## one-to-one function

**one-to-one function or injective function is one of the most common functions used. **

One-to-One functions define that each element of one set say Set (A) is mapped with a unique element of another set, say, Set (B).

To understand this, let us consider ‘f’ is a function whose domain is set A. The function is said to be one to one if for all x and y in A,

x=y if whenever f(x)=f(y)

In the same manner if x ≠ y, then f(x) ≠ f(y)

Formally, it is stated as, if f(x)=f(y) implies x=y, then f is one-to-one mapped or f is 1-1.

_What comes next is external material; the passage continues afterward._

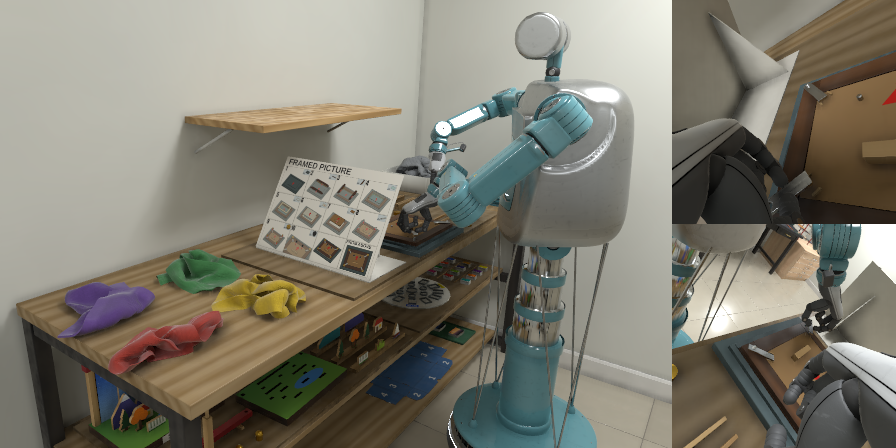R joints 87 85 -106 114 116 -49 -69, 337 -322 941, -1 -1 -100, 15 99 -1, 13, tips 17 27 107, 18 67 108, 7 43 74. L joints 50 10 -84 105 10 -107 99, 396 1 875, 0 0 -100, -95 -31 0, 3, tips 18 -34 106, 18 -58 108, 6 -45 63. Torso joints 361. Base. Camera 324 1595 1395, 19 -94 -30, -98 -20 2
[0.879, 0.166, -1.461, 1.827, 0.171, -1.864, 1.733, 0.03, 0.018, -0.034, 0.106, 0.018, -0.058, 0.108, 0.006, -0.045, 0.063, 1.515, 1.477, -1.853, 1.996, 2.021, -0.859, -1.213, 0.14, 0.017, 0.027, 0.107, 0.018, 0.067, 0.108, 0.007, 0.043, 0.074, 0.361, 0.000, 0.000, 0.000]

**if f(x) = y then only f ^{-1}(y) = x **

**Example 1: Show that f: R → R defined as f(a) = 3a ^{3} – 4 is one to one function?**

**Solution:**

Let f (a1) = f ( a_{2} ) for all a_{1} , a_{2} ∈ R

So 3a_{1}^{3} – 4 = 3a_{2}^{3} – 4

a_{1}^{3} = a_{2}^{3}

a_{1}^{3} – a_{2}^{3} = 0

(a_{1} – a_{2}) (a_{1} + a_{1}a_{2} + a_{2}^{2}) = 0

a_{1} = a_{2} and (a_{1}^{2} + a_{1}a_{2} + a_{2}^{2}) = 0

(a_{1}^{2} + a_{1}a_{2} + a_{2}^{2}) = 0 is not considered because there are no real values of a_{1} and a_{2}.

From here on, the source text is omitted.